We have currently an Elastic Search Stack release 6.2.4 installed on our server. It was updated from 5.2 (via 5.6). I've been trying to search all entries where the field "session" begins with a specific uuid, using filters such as the following:
{
"query": {
"regexp": {
"session": "767c0e43-70bd-4603-b1c7-ff719dd2f5b6.*"
}
}
}
But with this particular regular exception, it throws me the following exception:
Discover: Unable to parse/serialize body
Error: Unable to parse/serialize body
ErrorAbstract@http://[redacted]:5601/bundles/vendors.bundle.js?v=16627:111:151667
errors.Serialization@http://[redacted]:5601/bundles/vendors.bundle.js?v=16627:111:152992
respond@http://[redacted]:5601/bundles/vendors.bundle.js?v=16627:111:161112
checkRespForFailure@http://[redacted]:5601/bundles/vendors.bundle.js?v=16627:111:160796
AngularConnector.prototype.request/<@http://[redacted]:5601/bundles/vendors.bundle.js?v=16627:105:285482
processQueue@http://[redacted]:5601/bundles/vendors.bundle.js?v=16627:58:132456
scheduleProcessQueue/<@http://[redacted]:5601/bundles/vendors.bundle.js?v=16627:58:133349
$digest@http://[redacted]:5601/bundles/vendors.bundle.js?v=16627:58:144239
$apply@http://[redacted]:5601/bundles/vendors.bundle.js?v=16627:58:147007
done@http://[redacted]:5601/bundles/vendors.bundle.js?v=16627:58:100015
completeRequest@http://[redacted]:5601/bundles/vendors.bundle.js?v=16627:58:104697
createHttpBackend/</xhr.onload@http://[redacted]:5601/bundles/vendors.bundle.js?v=16627:58:105435
The filter is obviously well-formed JSON and I've checked with a POST _search
that the data it gets from Elasticsearch are well-formed too.
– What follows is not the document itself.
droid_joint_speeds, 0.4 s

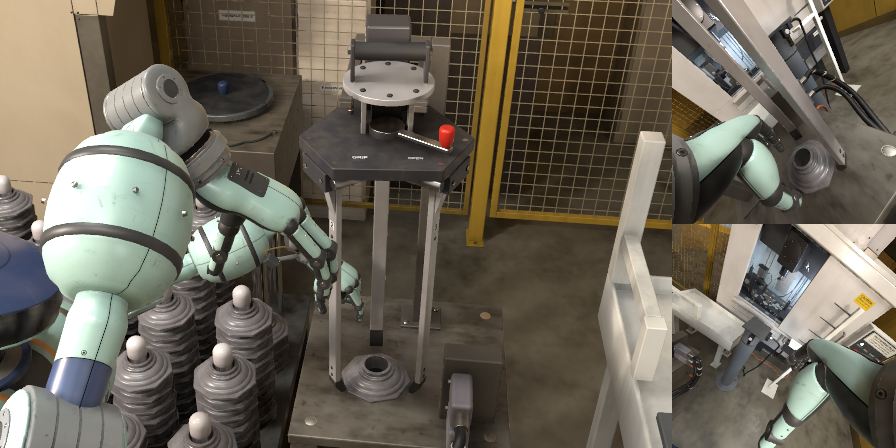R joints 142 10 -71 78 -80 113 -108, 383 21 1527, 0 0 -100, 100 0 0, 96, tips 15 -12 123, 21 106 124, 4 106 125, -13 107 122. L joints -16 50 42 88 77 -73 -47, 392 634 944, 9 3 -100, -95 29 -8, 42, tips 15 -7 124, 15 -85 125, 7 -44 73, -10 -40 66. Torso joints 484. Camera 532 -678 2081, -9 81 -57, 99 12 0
The weird thing is that with other (expected) value in the regexp Kibana does display the search result without any issue.
I've also looked in the elasticsearch logs and used journalctl -u kibana.service
but I am at a loss as to why this particular filter fails.
EDIT: Maybe there is an alternative way to achieve what I want to achieve without triggering any "Unable to parse" exception?
EDIT2: The HTTP response when doing the search seems to be truncated and this is the reason why it fails. Now to find out why it is the case and how to fix that.
EDIT3: I got evidence of other use case where the JSON response was truncated the same way, without using the regexp filter.